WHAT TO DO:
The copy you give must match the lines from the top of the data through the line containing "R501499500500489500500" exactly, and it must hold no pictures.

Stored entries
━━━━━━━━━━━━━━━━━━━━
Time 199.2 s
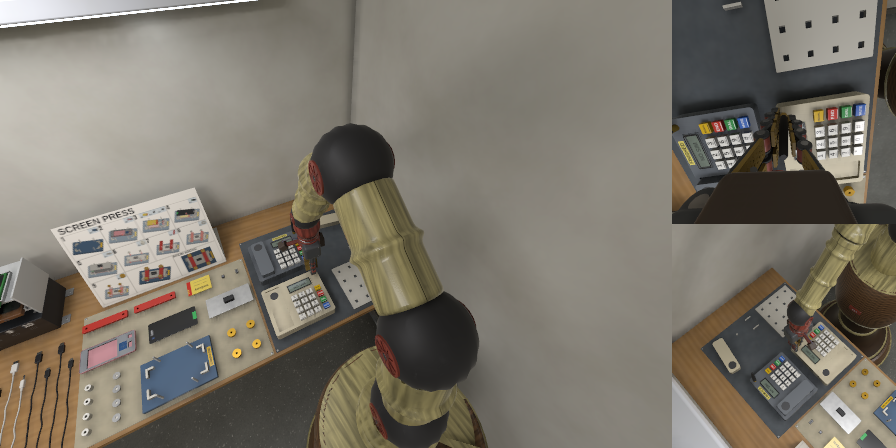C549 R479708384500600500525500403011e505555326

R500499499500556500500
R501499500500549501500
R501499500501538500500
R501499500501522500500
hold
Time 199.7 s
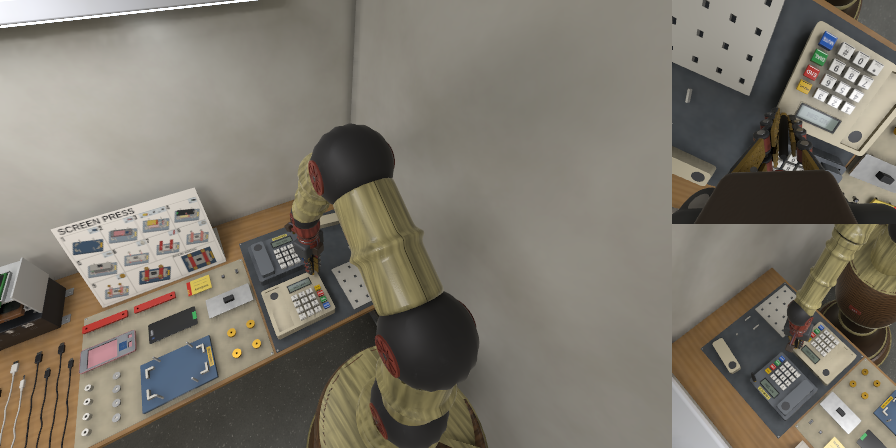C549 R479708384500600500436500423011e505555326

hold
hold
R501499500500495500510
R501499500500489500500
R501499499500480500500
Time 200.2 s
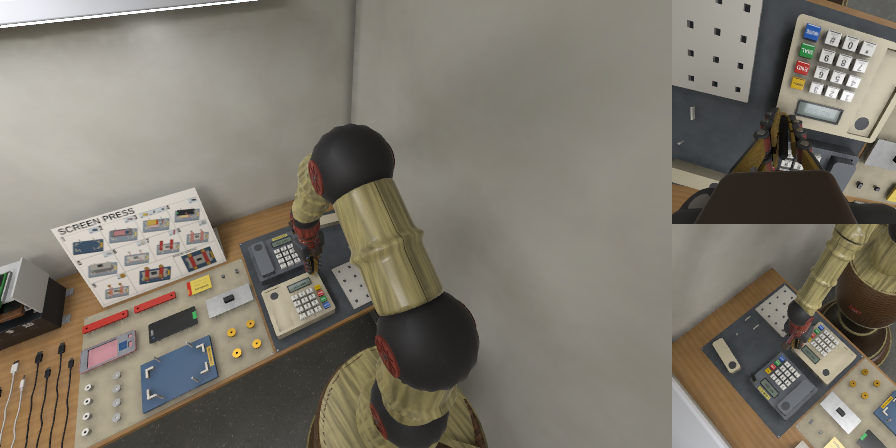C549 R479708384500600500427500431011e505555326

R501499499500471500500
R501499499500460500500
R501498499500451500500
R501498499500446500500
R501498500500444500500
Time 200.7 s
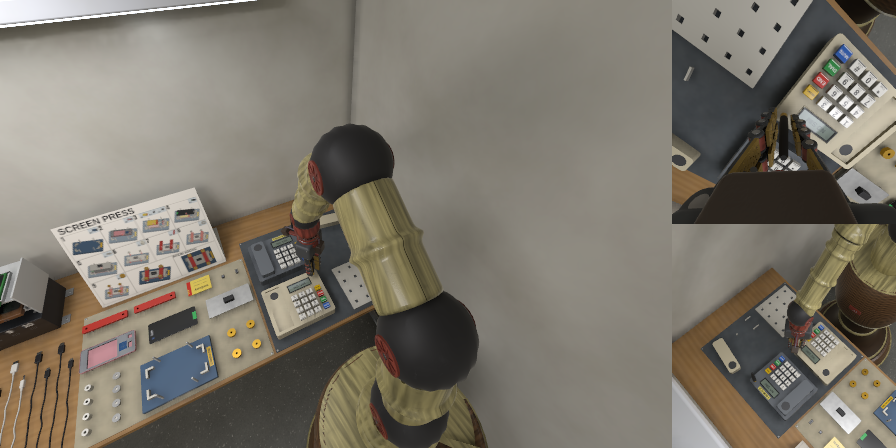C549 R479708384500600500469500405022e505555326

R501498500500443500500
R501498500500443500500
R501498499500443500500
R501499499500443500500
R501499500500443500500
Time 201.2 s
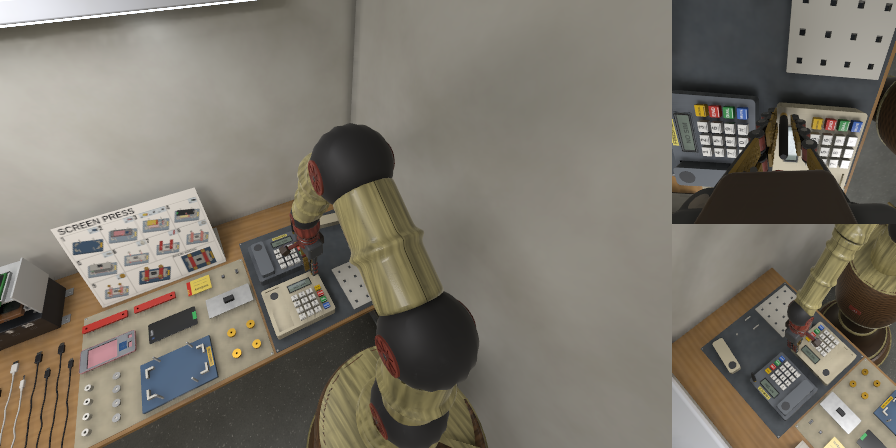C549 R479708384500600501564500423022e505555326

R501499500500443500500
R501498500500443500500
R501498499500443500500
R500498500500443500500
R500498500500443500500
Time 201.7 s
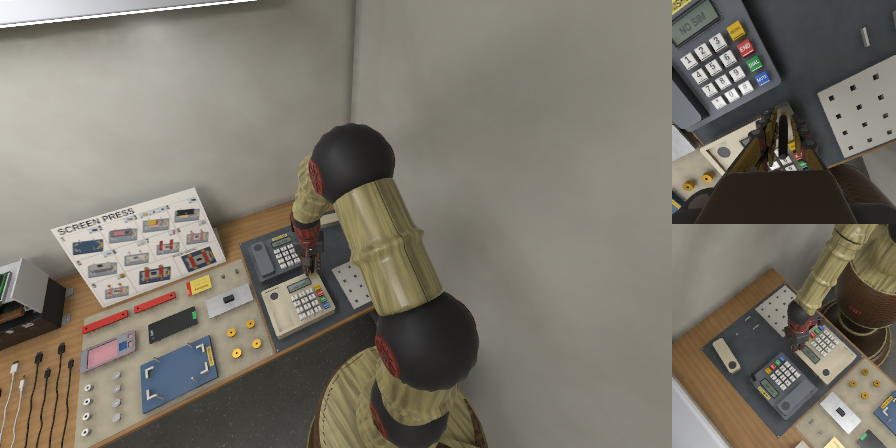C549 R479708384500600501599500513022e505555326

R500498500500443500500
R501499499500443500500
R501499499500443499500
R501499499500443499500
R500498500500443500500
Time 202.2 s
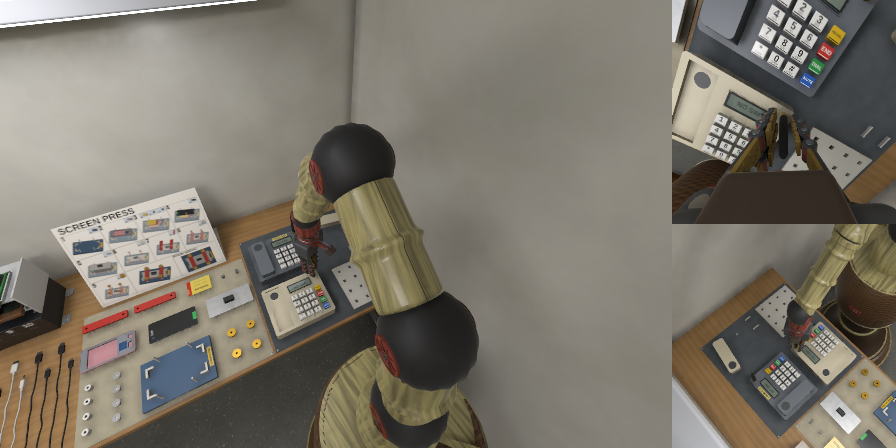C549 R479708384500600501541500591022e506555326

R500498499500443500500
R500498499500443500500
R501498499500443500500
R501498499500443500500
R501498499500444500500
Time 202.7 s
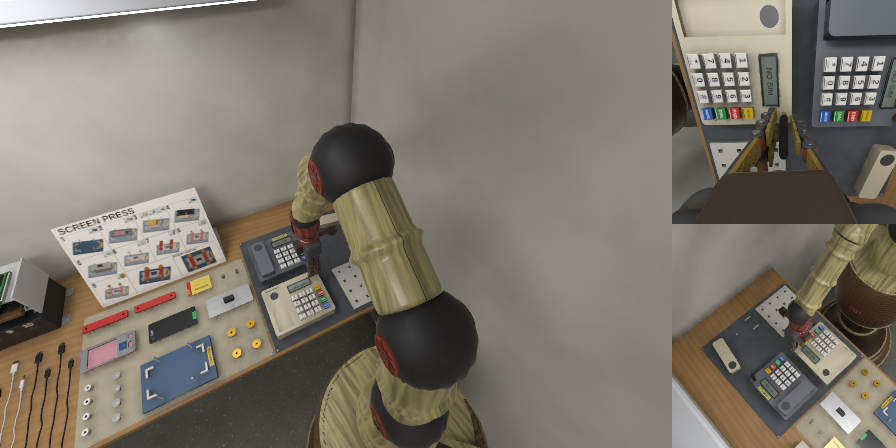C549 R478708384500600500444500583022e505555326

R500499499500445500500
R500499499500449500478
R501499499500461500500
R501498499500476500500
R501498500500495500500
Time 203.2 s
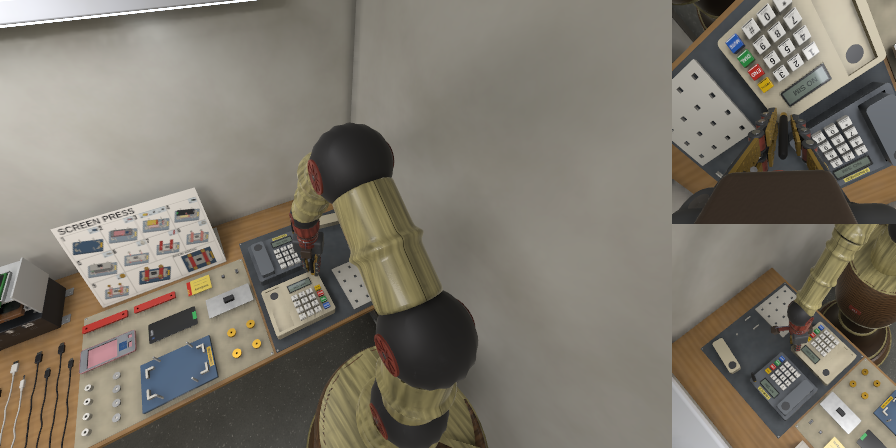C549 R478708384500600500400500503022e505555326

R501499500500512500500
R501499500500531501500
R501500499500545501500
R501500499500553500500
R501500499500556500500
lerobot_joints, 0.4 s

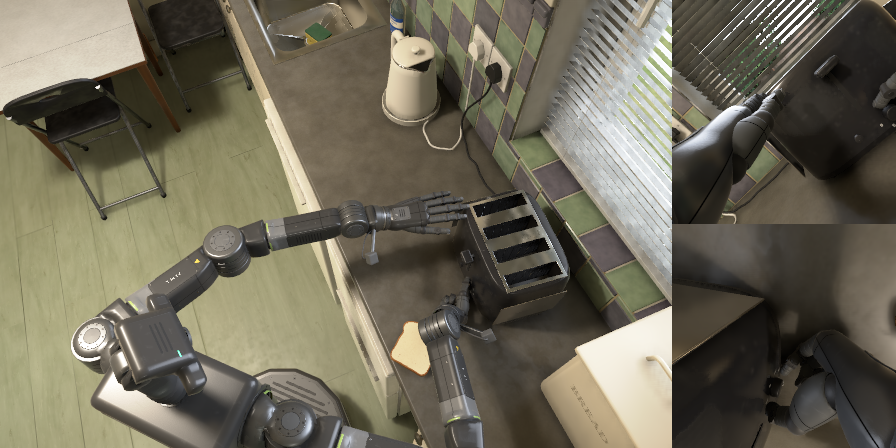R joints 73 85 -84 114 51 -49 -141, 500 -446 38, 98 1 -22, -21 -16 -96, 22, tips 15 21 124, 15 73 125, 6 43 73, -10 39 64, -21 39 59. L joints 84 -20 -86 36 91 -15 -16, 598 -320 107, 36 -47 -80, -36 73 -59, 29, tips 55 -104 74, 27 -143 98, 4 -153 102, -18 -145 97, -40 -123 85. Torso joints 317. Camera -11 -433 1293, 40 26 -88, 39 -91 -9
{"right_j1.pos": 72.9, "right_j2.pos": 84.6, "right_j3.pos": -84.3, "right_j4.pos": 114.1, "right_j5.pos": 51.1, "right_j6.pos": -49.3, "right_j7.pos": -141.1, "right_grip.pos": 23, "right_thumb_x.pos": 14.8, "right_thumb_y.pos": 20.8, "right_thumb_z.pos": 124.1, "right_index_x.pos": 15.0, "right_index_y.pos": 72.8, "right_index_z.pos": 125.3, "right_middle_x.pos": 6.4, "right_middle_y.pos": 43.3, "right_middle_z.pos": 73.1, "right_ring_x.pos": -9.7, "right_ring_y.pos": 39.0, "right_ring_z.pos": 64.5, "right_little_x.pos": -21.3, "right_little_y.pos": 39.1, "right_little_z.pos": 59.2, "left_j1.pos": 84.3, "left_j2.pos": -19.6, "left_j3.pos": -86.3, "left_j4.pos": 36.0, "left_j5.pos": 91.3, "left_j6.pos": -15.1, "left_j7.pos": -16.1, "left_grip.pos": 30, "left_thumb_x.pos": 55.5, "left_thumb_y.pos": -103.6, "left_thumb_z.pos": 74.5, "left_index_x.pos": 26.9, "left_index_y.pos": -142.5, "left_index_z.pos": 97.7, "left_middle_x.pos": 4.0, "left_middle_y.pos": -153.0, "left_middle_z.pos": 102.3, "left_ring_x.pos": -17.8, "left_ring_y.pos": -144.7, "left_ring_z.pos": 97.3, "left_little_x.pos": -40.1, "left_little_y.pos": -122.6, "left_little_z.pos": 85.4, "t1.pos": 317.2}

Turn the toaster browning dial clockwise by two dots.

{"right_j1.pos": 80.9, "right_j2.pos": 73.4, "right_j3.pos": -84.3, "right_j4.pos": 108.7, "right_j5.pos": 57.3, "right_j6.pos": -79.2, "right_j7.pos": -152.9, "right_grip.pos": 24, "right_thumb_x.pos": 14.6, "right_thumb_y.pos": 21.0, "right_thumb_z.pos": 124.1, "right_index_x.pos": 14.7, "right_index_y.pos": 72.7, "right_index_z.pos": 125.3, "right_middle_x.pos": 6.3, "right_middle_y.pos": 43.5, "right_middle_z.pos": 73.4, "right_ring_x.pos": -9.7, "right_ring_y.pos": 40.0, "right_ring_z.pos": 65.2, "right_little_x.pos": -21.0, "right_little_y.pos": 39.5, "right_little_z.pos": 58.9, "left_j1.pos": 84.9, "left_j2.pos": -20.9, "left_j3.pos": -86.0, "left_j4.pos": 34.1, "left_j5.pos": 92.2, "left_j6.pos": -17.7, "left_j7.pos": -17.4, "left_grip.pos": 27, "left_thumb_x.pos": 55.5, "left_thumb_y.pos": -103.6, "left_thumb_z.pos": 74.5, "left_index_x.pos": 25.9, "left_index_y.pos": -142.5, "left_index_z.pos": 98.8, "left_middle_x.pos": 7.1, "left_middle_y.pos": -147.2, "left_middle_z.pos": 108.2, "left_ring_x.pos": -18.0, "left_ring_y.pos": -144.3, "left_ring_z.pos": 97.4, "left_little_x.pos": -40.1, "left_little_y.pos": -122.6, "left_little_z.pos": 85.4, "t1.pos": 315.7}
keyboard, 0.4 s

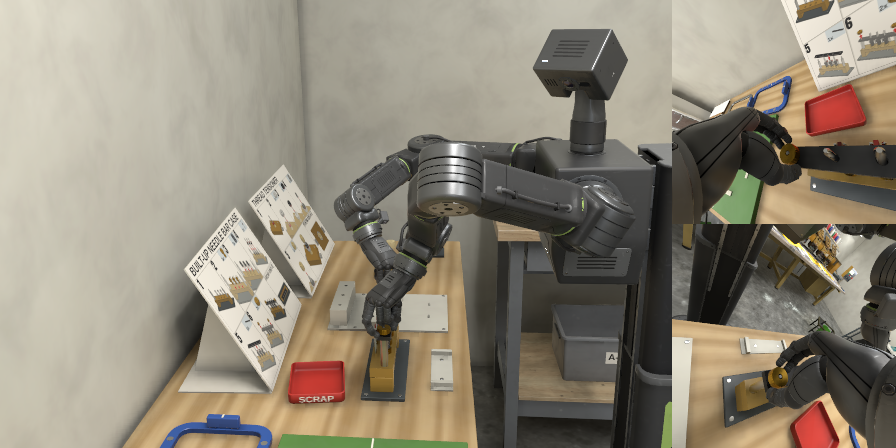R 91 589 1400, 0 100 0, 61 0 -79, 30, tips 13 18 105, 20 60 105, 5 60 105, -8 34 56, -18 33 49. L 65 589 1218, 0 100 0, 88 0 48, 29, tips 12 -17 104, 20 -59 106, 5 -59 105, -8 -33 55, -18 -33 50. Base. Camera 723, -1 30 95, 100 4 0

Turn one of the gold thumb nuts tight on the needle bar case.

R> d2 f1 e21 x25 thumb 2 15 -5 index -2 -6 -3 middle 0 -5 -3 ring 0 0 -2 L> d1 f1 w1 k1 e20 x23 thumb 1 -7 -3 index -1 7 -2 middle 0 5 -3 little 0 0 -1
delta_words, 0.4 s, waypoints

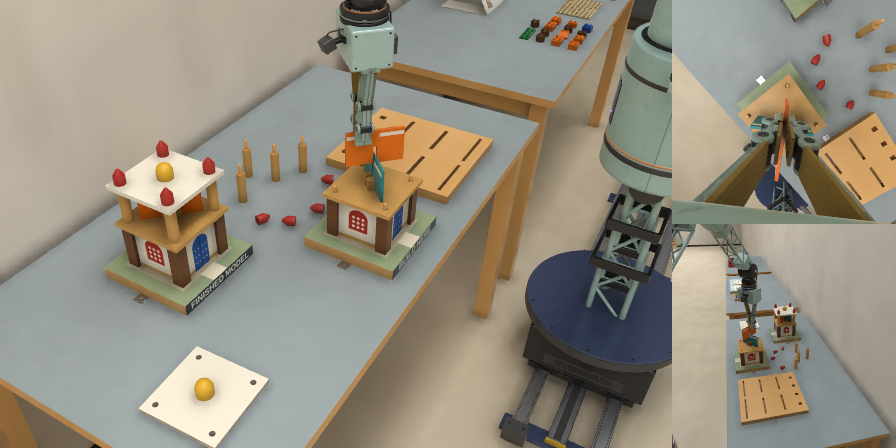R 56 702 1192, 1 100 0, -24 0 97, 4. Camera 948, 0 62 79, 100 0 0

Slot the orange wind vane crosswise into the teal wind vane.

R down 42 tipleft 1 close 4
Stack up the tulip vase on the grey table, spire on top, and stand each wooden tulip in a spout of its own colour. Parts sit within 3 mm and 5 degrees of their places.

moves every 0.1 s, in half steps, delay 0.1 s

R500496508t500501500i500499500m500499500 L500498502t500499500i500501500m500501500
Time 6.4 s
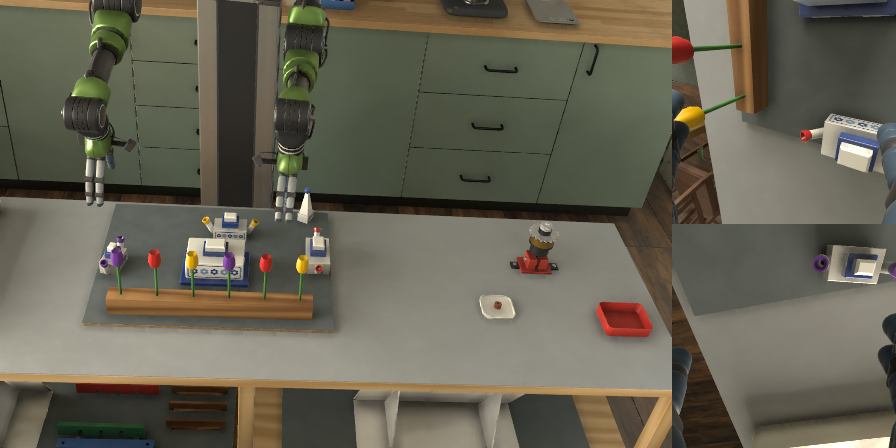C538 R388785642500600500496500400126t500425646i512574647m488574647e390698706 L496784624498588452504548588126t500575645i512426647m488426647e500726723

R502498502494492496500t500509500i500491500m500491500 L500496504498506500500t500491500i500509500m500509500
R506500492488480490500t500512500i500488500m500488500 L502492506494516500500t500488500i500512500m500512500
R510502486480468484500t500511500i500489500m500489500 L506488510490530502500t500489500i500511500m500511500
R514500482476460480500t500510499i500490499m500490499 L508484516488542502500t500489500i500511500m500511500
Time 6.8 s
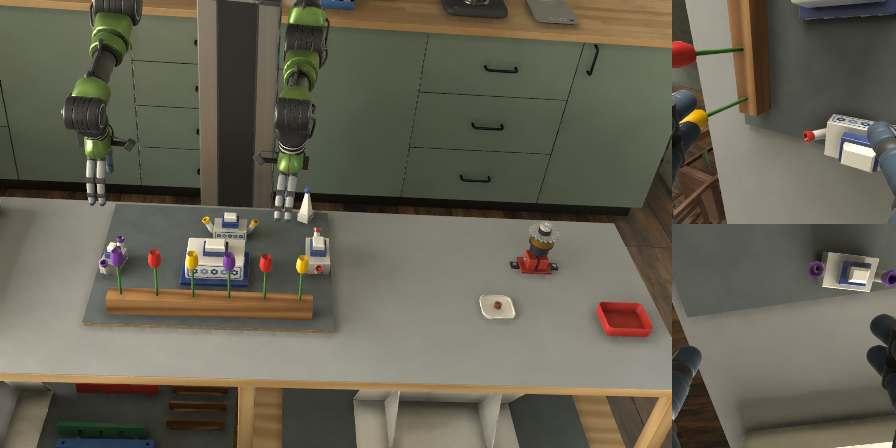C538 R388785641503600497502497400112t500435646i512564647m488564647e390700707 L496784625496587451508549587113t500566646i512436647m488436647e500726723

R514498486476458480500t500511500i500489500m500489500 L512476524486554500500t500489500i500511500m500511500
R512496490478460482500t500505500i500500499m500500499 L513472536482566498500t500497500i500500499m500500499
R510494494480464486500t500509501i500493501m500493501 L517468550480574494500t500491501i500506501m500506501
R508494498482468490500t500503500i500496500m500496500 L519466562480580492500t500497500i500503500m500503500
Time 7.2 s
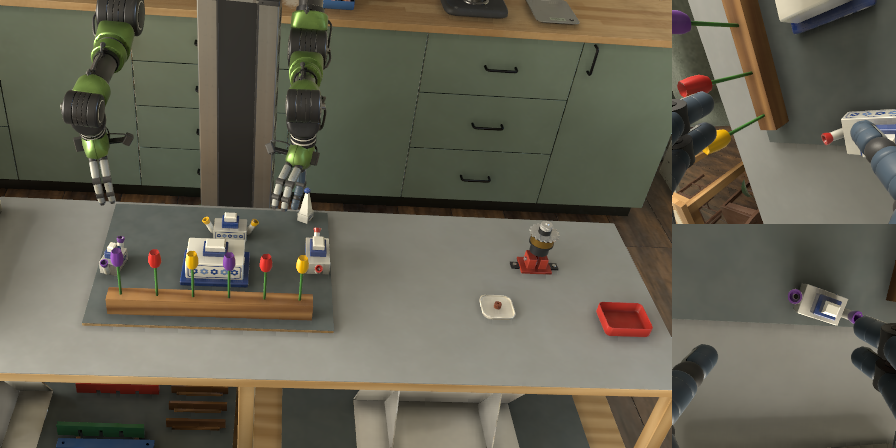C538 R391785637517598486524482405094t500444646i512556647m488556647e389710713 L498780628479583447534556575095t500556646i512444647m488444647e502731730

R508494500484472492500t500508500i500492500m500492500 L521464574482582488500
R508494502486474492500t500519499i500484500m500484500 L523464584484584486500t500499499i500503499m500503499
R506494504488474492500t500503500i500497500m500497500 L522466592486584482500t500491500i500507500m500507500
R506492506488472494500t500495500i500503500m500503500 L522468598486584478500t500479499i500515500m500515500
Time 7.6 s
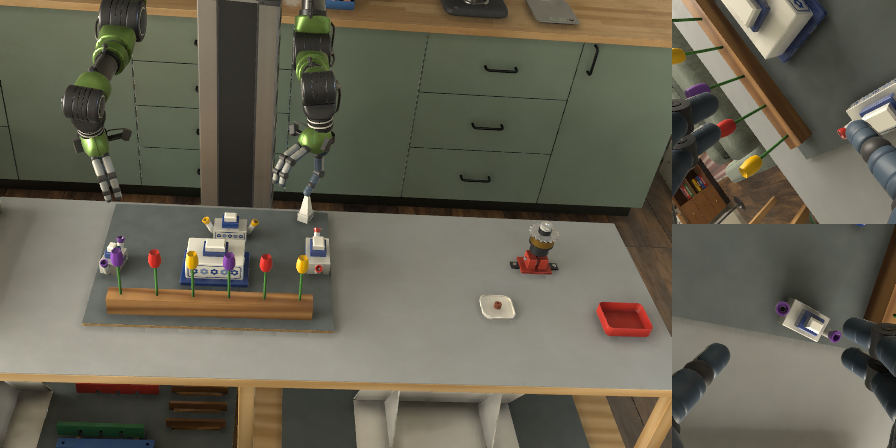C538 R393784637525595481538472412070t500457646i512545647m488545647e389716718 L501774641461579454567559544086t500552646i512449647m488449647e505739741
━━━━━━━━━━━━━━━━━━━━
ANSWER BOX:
Time 199.2 s
C549 R479708384500600500525500403011e505555326

R500499499500556500500
R501499500500549501500
R501499500501538500500
R501499500501522500500
hold
Time 199.7 s
C549 R479708384500600500436500423011e505555326

hold
hold
R501499500500495500510
R501499500500489500500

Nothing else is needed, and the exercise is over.